Tool for finding duplicate files and folders, even inside archives, listing results in different ways or to deduplicate.
Implemented:
- Find/Scan for duplicate files and folders
- Search in archives (libarchive)
- HDD optimized sequential read/scan/dedup
- btrfs/ioctl_file_dedupe_range deduplication mode
TODO:
- Nested archive search
- Improved cache (e.g. DB-based)
- More deduplication features
stable branch
cargo install --git https://github.com/qwertz19281/dupion --branch stable
master branch
cargo install --git https://github.com/qwertz19281/dupion
Find duplicates in current dir and print dup groups, also show more shadowed dups
dupion -s 1
Find duplicates dir_a and dir_b, also search in archives
dupion -a dir_a dir_b >found_dups
Deduplicate, no dups listing, don't use cache file
dupion --dedup btrfs --no-cache -o - /home/user
Usage: dupion [OPTIONS] [DIRS]...
Arguments:
[DIRS]...
Directories to scan. cwd if none defined
Options:
-o, --output <OUTPUT>
Results output mode (g/t/d/-), what type of result should be printed
groups: duplicate entries in sorted size groups
tree: json as tree
diff: like tree, but exact dir comparision, reveals diffs and supersets
-: disabled
[default: g]
[possible values: groups, tree, diff, disabled]
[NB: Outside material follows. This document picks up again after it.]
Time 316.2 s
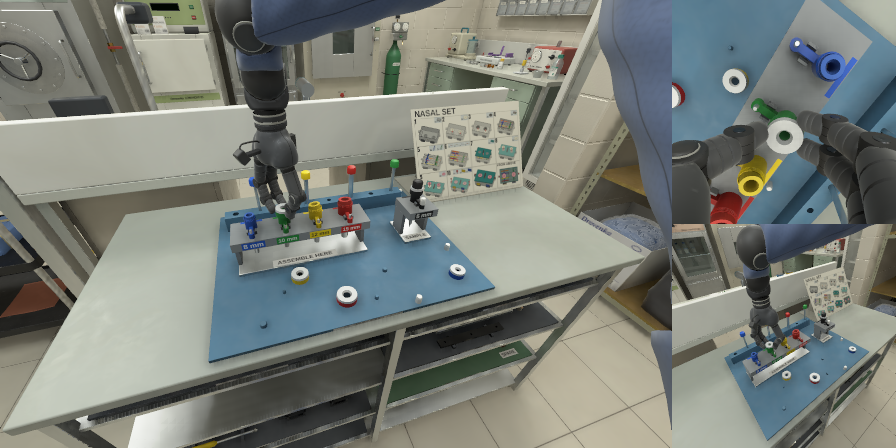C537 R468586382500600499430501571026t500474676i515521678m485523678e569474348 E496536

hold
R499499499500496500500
-s, --shadow-rule <SHADOW_RULE>
Set how files/directory should be hidden/omitted (shadowed are e.g. childs of duplicate dirs) (0-3)
0: show ALL, including pure shadowed groups
1: show all except pure shadowed groups
2: show shadowed only if there is also one non-shadowed in the group
3: never show shadowed
[default: 2]
-a, --read-archives
Also search inside archives. requires to scan and hash every archive
--dedup <DEDUP>
Deduplication mode (-/btrfs). Disabled by default
btrfs: Use ioctl_file_dedupe_range on supported filesystems
[possible values: btrfs]
--no-cache
Don't read or write cache file
- In first pass files are recursively discovered and metadata (size, mtime, ...) are queried.
- In second pass it will hash all files with non-unique size.
- Duplicates are matched per HashMap-based Size/Hash groups.
- Directory hash is calculated by filename and hash of the child entries
- If deduplicating, the files will be grouped and batch optimized to the available RAM/cache, and then prefetched before issuing deduplication.
dupion (dupion
and root files) is dual-licensed under either:
- Apache License, Version 2.0 (LICENSE-APACHE or http://www.apache.org/licenses/LICENSE-2.0)
- MIT License (LICENSE-MIT or http://opensource.org/licenses/MIT)
The third-party crates included in this repository (libarchive-rust
, platter-walk
, reapfrog
, rust-btrfs
) are used and available under their respective licenses.
Crate | License |
---|---|
dupion | MIT OR Apache-2.0 |
libarchive-rust | Apache-2.0 |
platter-walk | MPL-2.0 |
reapfrog | MPL-2.0 |
rust-btrfs | MIT |
Unless you explicitly state otherwise, any contribution intentionally submitted for inclusion in the work by you, as defined in the Apache-2.0 license, shall be licensed as above, without any additional terms or conditions.